Example 7 ... Convert the number 0.214 from decimal to binary SS.
0.214 | ||
x | 2 | |
0 | 0.428 | |
x | 2 | |
0 | 0.856 | |
x | 2 | |
1 | 0.712 | |
x | 2 | |
1 | 0.424 | |
x | 2 | |
0 | 0.848 | |
x | 2 | |
1 | 0.696 | |
x | 2 | |
1 | 0.392 |
As can be seen from Fig. 4, the number 0.214 is sequentially multiplied by 2. If the multiplication results in a nonzero number with an integer part, then the integer part is written separately (to the left of the number), and the number is written with a zero integer part. If, when multiplying, a number with a zero integer part is obtained, then zero is written to the left of it. The multiplication process continues until a pure zero is obtained in the fractional part, or the required number of digits is obtained.

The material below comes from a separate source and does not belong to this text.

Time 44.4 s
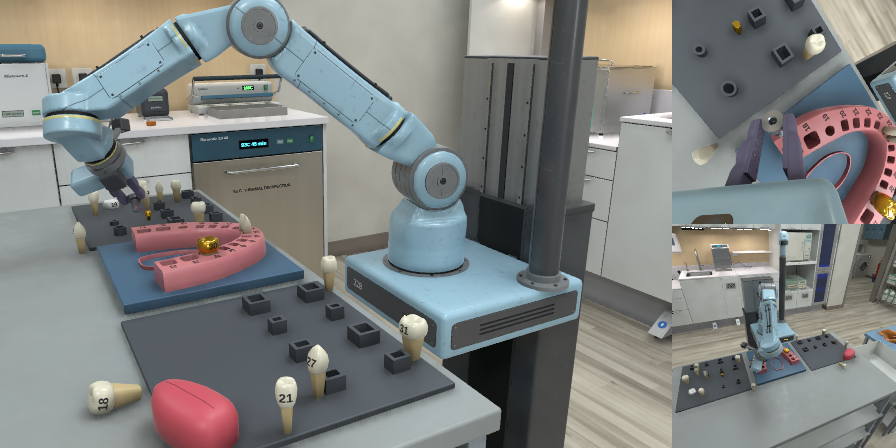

Writing down bold numbers (Fig. 4) from top to bottom, we get the required number in the binary number system: 0. 0011011 .
Therefore, we can write:
0.214 10 =0.0011011 2 .
Example 8 ... Let's convert the number 0.125 from the decimal number system to the binary SS.
0.125 | ||
x | 2 | |
0 | 0.25 | |
x | 2 | |
0 | 0.5 | |
x | 2 | |
1 | 0.0 |
To convert the number 0.125 from decimal SS to binary, this number is sequentially multiplied by 2. In the third stage, it turned out 0. Therefore, the following result was obtained:
0.125 10 =0.001 2 .
Example 9 ... Let's convert the number 0.214 from decimal to hexadecimal SS.
0.214 | ||
x | 16 | |
3 | 0.424 | |
x | 16 | |
6 | 0.784 | |
x | 16 | |
12 | 0.544 | |
x | 16 | |
8 | 0.704 | |
x | 16 | |
11 | 0.264 | |
x | 16 | |
4 | 0.224 |
Following examples 4 and 5, we get the numbers 3, 6, 12, 8, 11, 4. But in the hexadecimal SS, the numbers 12 and 11 correspond to the numbers C and B. Therefore, we have:
0.214 10 = 0.36C8B4 16.
Example 10 ... Converting Decimal to Decimal SS number 0.512.
0.512 | ||
x | 8 | |
4 | 0.096 | |
x | 8 | |
0 | 0.768 | |
x | 8 | |
6 | 0.144 | |
x | 8 | |
1 | 0.152 | |
x | 8 | |
1 | 0.216 | |
x | 8 | |
1 | 0.728 |
Received:
0.512 10 =0.406111 8 .
Example 11 ... Converting the number 159.125 from Decimal to Binary SS. To do this, we translate separately the integer part of the number (Example 4) and the fractional part of the number (Example 8). Further, combining these results, we get:
159.125 10 =10011111.001 2 .
Example 12 ... Converting the number 19673.214 from decimal to hexadecimal SS. To do this, we translate separately the integer part of the number (Example 6) and the fractional part of the number (Example 9). Further, combining these results, we get.